20 kwietnia mieszkańcy Wysp Kanaryjskich zamierzają wyjść na ulice w określanym jako historyczny proteście wywołanym nadmiarem turystów.
"Daily Mail" pisze, że już w Wielkanoc Brytyjczycy, którzy polecieli na Wyspy Kanaryjskie na krótki wypoczynek, zostali "przywitani" w barach i restauracjach ulotkami "Wracajcie do domu". Na wielu budynkach widniały graffiti "Turyści do domu".
Czuję się u siebie jak obcy. Wszystko jest robione pod brytyjskich i niemieckich turystów, którzy chcą tylko napić się taniego piwa, poleżeć w słońcu i zjeść burgera albo frytki - powiedział cytowany przez gazetę jeden z mieszkańców Teneryfy.
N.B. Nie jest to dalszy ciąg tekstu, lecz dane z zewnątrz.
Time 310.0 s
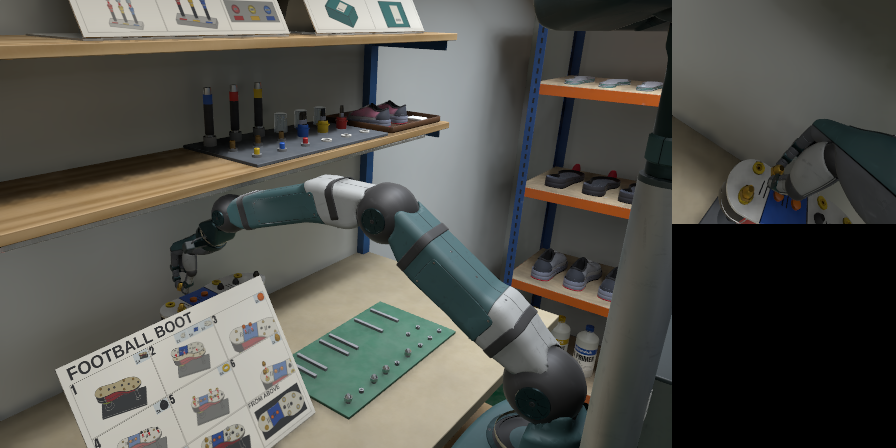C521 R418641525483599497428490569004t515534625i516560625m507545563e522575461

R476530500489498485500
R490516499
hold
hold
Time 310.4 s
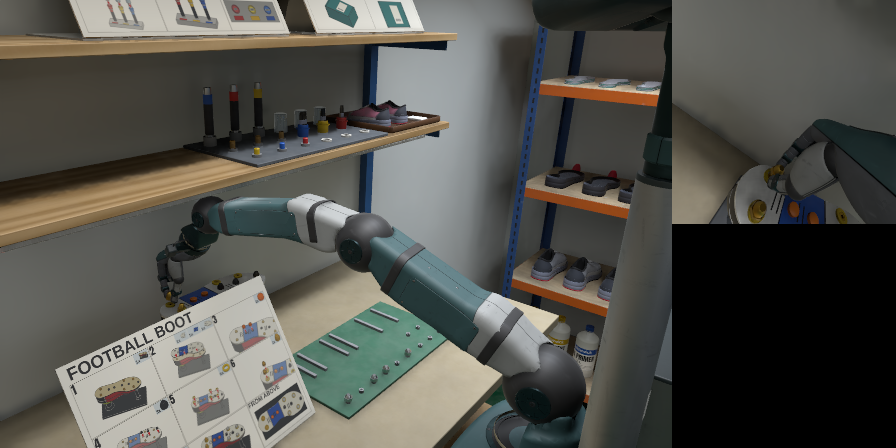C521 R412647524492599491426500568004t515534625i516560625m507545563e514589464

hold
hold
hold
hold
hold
Na 20 kwietnia rodzimi mieszkańcy Gran Canarii, Teneryfy, Fuerteventury, Lanzarote i La Palmy zapowiedzieli uliczny protest. Uważają, że wyspy odwiedza zbyt wielu turystów. Z ich powodu ceny nieruchomości drastycznie wzrosły, sortownie nie wyrabiają z utylizacją odpadów, zaczyna brakować wody pitnej, a do oceanu każdego dnia spuszczanych jest ponad 50 milionów litrów nieczystości.
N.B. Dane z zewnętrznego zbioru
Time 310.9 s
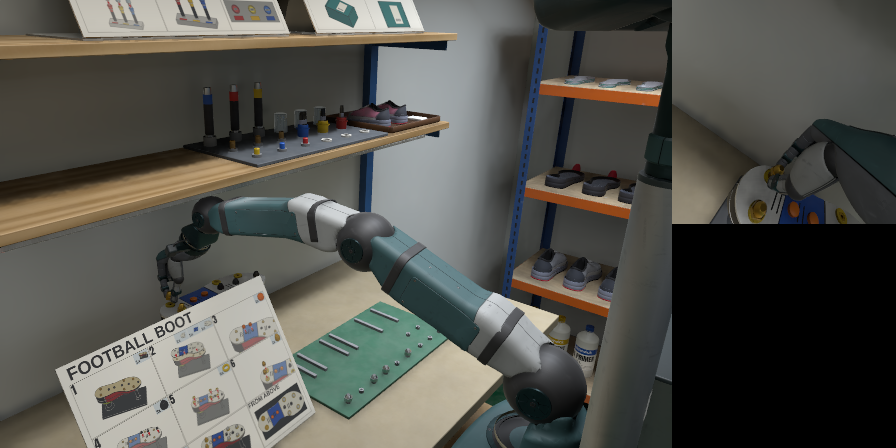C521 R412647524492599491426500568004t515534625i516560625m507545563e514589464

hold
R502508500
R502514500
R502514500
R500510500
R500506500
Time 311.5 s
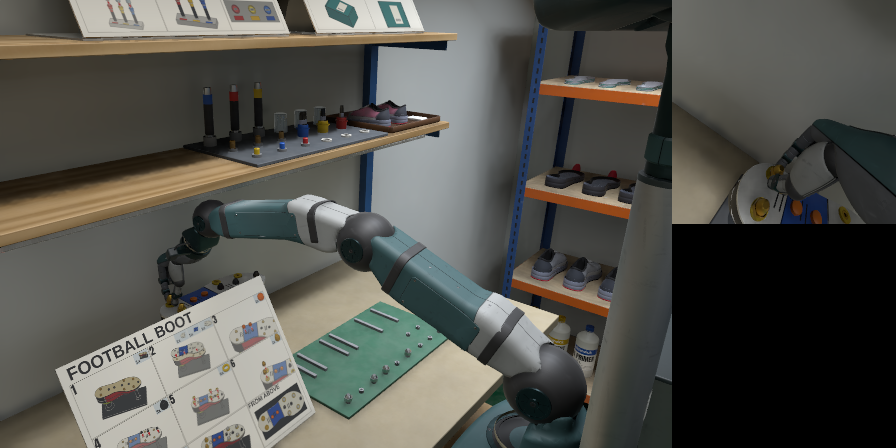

Nawet lokalna minister ds. turystyki Jéssica de León ostrzegała przed "rosnącą turystyczną fobią".
Prezydent Wysp Kanaryjskich (będących jednym z regionów Hiszpanii - red.) Fernando Clavijo zaapelował do demonstrantów o rozsądek. Zwrócił uwagę, że turyści każdego roku wspierają lokalną gospodarkę milionami euro.
Nie możemy atakować naszego podstawowego źródła dochodu - powiedział. Dodał, że turyści przyjeżdżają na Wyspy Kanaryjskie na kilka dni, dobrze się bawią i zostawiają swoje pieniądze.
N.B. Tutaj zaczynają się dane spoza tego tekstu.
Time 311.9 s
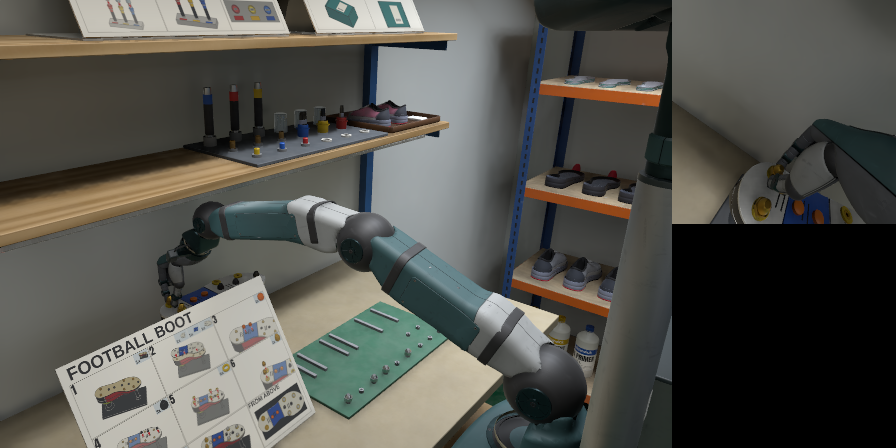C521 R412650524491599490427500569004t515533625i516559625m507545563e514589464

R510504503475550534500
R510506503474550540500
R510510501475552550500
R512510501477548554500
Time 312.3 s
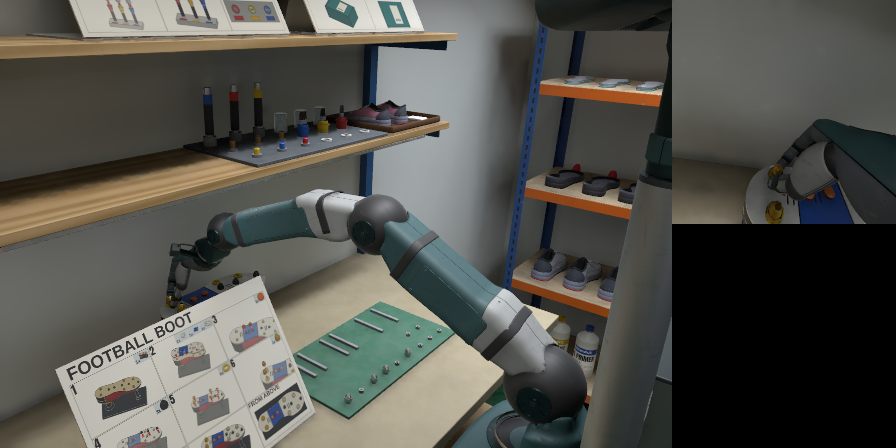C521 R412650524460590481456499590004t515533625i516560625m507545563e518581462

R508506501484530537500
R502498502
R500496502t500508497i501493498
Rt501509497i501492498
Tymczasem brytyjska prasa już dziś ostrzega tych, którzy planują pobyt na którejś z wysp 20 kwietnia. Na drogach szykuje się chaos. Przejazd do dowolnego miejsca, który zajmował kilka minut, w tym dniu znacznie może się wydłużyć. Należy wziąć to pod uwagę na przykład w drodze na lotnisko.
Tylko Teneryfę w zeszłym roku odwiedził rekordowe 6,5 miliona turystów; wszystkie Wyspy Kanaryjskie - 13,8 miliona ludzi. To o 3,8 proc. więcej niż przed pandemią koronawirusa.